Mais il s’agissait d’une innovation plus moderne. En remontant beaucoup plus loin dans l’histoire, il semble probable que l’approche de base était plutôt de porter une longue et fine « tige » métallique de 16 pieds de long, me semble probable qu’ils étaient en pièces détachées. Il s’agit encore aujourd’hui d’un outil d’arpentage courant – cherchez « surveyor rod » sur Amazon et vous trouverez la version moderne, désormais fabriquée en aluminium télescopique et généralement longue de 16 pieds. Nous reviendrons sur la raison pour laquelle elle faisait 16 pieds (et non 10 ou 20), et comment elle est devenue plus tard 16,5.
Cette tradition du furlong (dix chaînes) s’est enracinée en Angleterre entre la chute de Rome et la conquête normande de 1066, parallèlement à l’adoption susmentionnée de charrues lourdes. Avec les Normands, on a réintroduit la définition romaine du pied, soit 12 pouces. Un pied de référence a ainsi été gravé dans l’une des bases des piliers de la nouvelle nef de la cathédrale Saint-Paul de Londres en 1104 (par le fils d’un banquier, ce qui est intéressant).
La tradition saxonne de mesure des terres avait été établie en termes de tiges, et comme nous y avons fait allusion plus haut, probablement sur la base de 20 pieds « naturels » – c’est-à-dire non pas des pieds standard romains mais des pieds « réels » de 9,8 pouces. Le nombre 20, bien sûr, était le système « décimal » courant avant l’invention des chaussures (à ce moment-là, on ne pouvait plus voir ses orteils). De plus, la technique consistant à compter jusqu’à 20 d’une seule main était peut-être répandue. Des vestiges de la base 20 subsistent, notamment pour notre histoire, en danois et en français. Par exemple, en français on dit « soixante-dix » pour 70 et en danois on dit « tresindstyve » pour 60. Nous avons donc ici aussi un élément « décimal », mais un élément plus ancien que les chaussures et techniquement connu sous le nom de système « vigésimal ». (La technique pour compter jusqu’à vingt avec une main consiste à utiliser le pouce pour compter les phalanges et les articulations de chacun des quatre autres doigts.)
Les nouveaux rois normands, avec ou sans chaussures, n’avaient guère intérêt à imposer un nouveau système de mesure. Ainsi, lorsque le livre du Domesday fut assemblé en 1086, la mesure de base de l’imposition pour les comtés du Danelaw était le « carucate » qui correspondait à 120 acres – la quantité de terre cultivable par un attelage de huit bœufs pendant une saison de labour.
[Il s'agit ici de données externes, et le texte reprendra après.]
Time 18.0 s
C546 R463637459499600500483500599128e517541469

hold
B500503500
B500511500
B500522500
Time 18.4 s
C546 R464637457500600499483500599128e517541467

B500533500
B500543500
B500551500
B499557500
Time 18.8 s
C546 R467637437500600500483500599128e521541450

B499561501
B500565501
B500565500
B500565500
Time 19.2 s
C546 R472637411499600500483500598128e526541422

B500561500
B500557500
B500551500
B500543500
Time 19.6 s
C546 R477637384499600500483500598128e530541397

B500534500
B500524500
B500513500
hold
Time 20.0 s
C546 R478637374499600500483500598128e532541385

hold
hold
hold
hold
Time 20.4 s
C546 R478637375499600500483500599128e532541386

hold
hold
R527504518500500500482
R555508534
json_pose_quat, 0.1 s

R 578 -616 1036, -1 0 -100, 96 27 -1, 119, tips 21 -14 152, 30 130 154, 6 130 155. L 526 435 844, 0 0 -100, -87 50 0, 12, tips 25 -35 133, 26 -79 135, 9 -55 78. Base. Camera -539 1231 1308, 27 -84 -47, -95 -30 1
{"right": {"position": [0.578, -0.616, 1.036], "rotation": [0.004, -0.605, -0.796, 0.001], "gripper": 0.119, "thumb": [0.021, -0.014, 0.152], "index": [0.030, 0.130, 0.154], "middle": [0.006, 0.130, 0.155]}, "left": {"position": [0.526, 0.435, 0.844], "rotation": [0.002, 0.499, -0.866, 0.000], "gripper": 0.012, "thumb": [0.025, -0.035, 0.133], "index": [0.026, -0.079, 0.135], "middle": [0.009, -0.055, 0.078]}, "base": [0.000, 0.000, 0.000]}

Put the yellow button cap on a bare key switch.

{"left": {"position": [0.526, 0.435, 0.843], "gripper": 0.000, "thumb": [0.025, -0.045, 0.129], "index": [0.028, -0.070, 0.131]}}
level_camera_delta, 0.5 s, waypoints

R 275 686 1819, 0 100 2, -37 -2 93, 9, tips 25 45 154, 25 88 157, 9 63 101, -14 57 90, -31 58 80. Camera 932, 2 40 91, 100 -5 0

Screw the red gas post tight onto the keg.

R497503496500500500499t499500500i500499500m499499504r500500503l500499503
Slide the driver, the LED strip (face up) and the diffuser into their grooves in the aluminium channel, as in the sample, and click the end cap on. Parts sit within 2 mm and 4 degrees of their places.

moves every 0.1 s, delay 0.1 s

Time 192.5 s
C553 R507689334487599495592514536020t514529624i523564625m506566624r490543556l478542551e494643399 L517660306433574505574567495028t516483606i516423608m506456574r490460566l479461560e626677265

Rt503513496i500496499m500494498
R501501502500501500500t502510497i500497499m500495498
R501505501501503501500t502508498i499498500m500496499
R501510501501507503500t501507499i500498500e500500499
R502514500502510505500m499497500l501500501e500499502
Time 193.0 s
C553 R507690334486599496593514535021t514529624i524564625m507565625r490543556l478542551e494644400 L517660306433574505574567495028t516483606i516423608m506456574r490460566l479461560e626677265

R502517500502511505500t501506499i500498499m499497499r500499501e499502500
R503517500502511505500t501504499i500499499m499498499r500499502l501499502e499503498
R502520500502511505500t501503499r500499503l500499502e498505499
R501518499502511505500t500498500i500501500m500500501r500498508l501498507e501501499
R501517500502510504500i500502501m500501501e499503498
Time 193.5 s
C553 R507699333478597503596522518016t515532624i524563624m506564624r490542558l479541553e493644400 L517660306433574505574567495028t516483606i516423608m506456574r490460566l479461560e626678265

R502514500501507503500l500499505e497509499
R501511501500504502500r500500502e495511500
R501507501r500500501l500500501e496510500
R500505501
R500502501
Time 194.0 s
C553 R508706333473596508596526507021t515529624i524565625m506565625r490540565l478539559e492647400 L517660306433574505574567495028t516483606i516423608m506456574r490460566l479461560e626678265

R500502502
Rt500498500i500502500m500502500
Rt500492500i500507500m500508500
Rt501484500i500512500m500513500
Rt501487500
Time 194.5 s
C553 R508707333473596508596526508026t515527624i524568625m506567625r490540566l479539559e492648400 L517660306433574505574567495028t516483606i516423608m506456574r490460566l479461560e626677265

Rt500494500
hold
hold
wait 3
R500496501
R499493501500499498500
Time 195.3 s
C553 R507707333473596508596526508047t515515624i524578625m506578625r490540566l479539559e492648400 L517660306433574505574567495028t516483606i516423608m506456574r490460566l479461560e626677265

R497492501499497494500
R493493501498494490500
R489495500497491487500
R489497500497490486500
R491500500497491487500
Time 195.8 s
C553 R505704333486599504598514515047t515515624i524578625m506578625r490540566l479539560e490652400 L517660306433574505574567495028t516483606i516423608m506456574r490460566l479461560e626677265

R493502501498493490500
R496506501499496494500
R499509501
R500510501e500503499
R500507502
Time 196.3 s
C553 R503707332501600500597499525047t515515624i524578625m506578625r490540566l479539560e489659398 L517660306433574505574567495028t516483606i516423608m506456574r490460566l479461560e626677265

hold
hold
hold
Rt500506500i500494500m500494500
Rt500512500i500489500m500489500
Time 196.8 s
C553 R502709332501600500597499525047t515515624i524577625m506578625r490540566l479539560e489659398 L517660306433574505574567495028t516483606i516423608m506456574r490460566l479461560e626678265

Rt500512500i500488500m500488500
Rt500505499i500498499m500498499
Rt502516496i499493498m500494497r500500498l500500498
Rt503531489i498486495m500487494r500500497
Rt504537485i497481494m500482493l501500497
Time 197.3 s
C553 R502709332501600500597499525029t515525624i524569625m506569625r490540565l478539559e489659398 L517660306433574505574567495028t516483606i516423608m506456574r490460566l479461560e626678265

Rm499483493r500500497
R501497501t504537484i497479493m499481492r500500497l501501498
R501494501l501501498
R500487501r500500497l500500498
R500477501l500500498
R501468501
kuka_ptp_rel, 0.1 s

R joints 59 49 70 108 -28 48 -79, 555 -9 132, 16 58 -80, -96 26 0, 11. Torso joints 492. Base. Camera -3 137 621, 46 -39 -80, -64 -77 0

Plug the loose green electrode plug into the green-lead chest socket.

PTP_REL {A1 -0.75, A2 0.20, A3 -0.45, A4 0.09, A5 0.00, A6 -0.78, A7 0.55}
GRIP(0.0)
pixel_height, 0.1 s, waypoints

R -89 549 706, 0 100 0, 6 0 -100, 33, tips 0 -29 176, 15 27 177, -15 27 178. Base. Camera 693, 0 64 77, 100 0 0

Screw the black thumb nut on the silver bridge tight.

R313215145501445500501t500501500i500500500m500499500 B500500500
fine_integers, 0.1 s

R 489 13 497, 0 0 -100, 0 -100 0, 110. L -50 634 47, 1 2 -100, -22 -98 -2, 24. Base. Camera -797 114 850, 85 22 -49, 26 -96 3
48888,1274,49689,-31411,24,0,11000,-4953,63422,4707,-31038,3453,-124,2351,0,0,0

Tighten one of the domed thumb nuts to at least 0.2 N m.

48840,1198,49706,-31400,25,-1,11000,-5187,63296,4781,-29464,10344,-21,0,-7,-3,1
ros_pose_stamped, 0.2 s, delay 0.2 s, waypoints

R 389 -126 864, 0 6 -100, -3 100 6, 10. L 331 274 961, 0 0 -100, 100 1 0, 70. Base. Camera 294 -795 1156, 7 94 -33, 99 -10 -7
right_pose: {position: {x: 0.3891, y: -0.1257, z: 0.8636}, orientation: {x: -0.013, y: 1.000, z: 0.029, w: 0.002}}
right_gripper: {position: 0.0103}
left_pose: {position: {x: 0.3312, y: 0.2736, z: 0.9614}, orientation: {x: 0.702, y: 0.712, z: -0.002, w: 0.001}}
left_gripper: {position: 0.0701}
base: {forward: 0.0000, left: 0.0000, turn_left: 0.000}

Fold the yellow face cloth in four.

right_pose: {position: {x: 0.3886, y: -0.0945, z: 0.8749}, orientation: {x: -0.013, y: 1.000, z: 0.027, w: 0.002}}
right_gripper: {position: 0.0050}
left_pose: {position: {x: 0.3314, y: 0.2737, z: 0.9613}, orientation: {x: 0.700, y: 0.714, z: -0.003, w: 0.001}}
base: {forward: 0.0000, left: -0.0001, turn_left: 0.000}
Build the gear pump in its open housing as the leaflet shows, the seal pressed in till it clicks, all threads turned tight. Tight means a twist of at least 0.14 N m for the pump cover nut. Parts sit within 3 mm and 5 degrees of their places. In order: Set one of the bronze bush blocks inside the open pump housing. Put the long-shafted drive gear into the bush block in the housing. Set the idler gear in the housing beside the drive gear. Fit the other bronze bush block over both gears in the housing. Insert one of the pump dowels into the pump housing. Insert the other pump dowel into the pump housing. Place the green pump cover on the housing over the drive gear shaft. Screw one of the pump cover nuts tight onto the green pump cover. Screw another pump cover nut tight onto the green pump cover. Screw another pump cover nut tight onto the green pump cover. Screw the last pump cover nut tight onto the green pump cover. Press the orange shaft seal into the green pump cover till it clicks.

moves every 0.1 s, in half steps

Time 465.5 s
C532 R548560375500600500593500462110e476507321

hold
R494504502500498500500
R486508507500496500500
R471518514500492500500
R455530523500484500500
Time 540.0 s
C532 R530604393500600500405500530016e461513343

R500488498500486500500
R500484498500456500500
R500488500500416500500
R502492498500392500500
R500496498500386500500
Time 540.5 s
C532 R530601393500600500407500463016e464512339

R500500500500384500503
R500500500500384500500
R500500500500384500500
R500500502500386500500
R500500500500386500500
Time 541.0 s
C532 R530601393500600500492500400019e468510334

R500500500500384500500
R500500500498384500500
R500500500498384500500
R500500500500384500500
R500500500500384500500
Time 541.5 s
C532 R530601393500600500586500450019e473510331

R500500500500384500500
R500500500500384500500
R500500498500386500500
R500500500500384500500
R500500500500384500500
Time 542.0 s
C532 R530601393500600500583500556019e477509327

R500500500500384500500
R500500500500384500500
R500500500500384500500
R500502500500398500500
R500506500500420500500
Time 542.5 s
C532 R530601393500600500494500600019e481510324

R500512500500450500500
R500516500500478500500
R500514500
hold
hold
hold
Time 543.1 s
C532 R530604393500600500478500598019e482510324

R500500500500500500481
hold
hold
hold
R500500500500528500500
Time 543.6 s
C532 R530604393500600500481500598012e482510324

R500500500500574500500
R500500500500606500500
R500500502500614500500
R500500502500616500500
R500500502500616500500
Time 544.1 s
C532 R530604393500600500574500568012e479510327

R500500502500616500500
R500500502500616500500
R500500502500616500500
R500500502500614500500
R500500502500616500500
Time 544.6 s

Les mesures étaient très approximatives ; le Domesday book n’est pas un relevé précis au sens moderne du terme. Le Danelaw, bien sûr, dérive des lois danoises des Vikings. Les huit bœufs étaient l' »équipe de charrue » notionnelle.
Nous avons toujours cette zone vieille de mille ans (carucate) cachée dans le système de grille américain – les marques de grille que vous voyez sur diverses cartes (comme les cartes de randonnée ou USGS) est le carré de 40 acres, dont trois équivalent à une carucate (un mois, ou trente jours, de labourage de quatre acres par jour avec votre équipe de bœufs surmenée).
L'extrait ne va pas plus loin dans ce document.